The following snippet shows one sample from ``out_results.json`` file.
.. code-block:: text
{
"record": {
"flags": {
"has_mem_cnt": 0
},
"hw_id": {
"chiplet": 4,
"wave_id": 0,
"simd_id": 2,
"pipe_id": 3,
"cu_or_wgp_id": 1,
"shader_array_id": 0,
"shader_engine_id": 3,
"workgroup_id": 0,
"vm_id": 3,
"queue_id": 2,
"microengine_id": 1
},
"pc": {
"code_object_id": 2,
"code_object_offset": 13880
},
"exec_mask": 18446744073709551615,
"timestamp": 390705261924637,
"dispatch_id": 29,
"corr_id": {
"internal": 29,
"external": 0
},
"wrkgrp_id": {
"x": 9,
"y": 489,
"z": 0
},
"wave_in_grp": 0,
"wave_issued": 1,
"inst_type": "ROCPROFILER_PC_SAMPLING_INSTRUCTION_TYPE_VALU",
"wave_cnt": 6,
"snapshot": {
"stall_reason": "ROCPROFILER_PC_SAMPLING_INSTRUCTION_NOT_ISSUED_REASON_OTHER_WAIT",
"dual_issue_valu": 0,
"arb_state_issue_valu": 1,
"arb_state_issue_matrix": 0,
"arb_state_issue_lds": 0,
"arb_state_issue_lds_direct": 0,
"arb_state_issue_scalar": 0,
"arb_state_issue_vmem_tex": 0,
"arb_state_issue_flat": 0,
"arb_state_issue_exp": 0,
"arb_state_issue_misc": 0,
"arb_state_issue_brmsg": 0,
"arb_state_stall_valu": 0,
"arb_state_stall_matrix": 0,
"arb_state_stall_lds": 0,
"arb_state_stall_lds_direct": 0,
"arb_state_stall_scalar": 0,
"arb_state_stall_vmem_tex": 0,
"arb_state_stall_flat": 0,
"arb_state_stall_exp": 0,
"arb_state_stall_misc": 0,
"arb_state_stall_brmsg": 0
}
},
"inst_index": 1
},
Fields starting with ``arb_state_`` are of particular interest as they indicate the state of the arbiter at the time of sampling.

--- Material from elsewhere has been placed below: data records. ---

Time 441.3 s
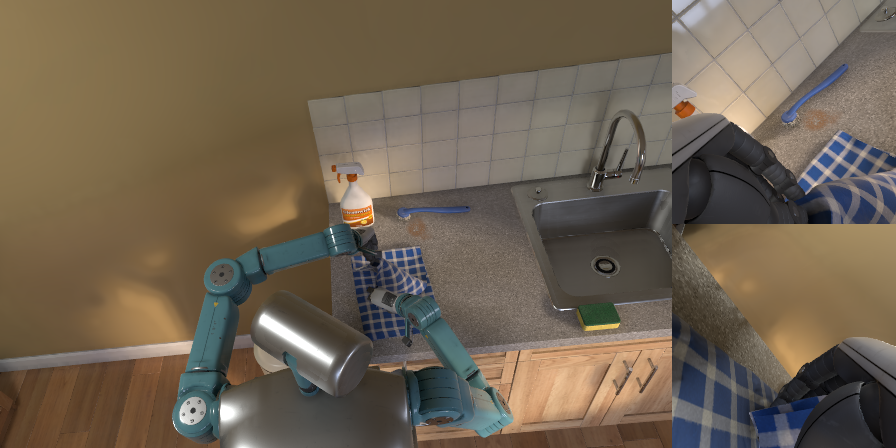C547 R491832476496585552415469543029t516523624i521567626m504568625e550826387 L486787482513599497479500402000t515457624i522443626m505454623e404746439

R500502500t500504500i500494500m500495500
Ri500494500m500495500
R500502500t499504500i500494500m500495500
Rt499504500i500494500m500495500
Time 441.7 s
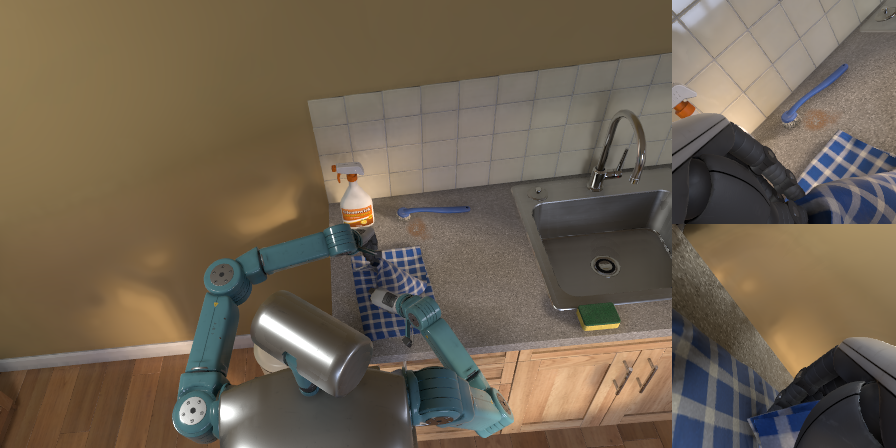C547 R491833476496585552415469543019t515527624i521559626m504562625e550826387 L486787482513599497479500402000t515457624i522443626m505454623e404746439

Namely, ``arb_state_issue_`` fields indicate what type of instructions arbiter issued at the time of sampling.
On the other hand, ``arb_state_stall_`` fields indicate what type of instructions were stalled at the time of sampling.
This information is useful for understanding how many instructions per cycle (IPC) are issued.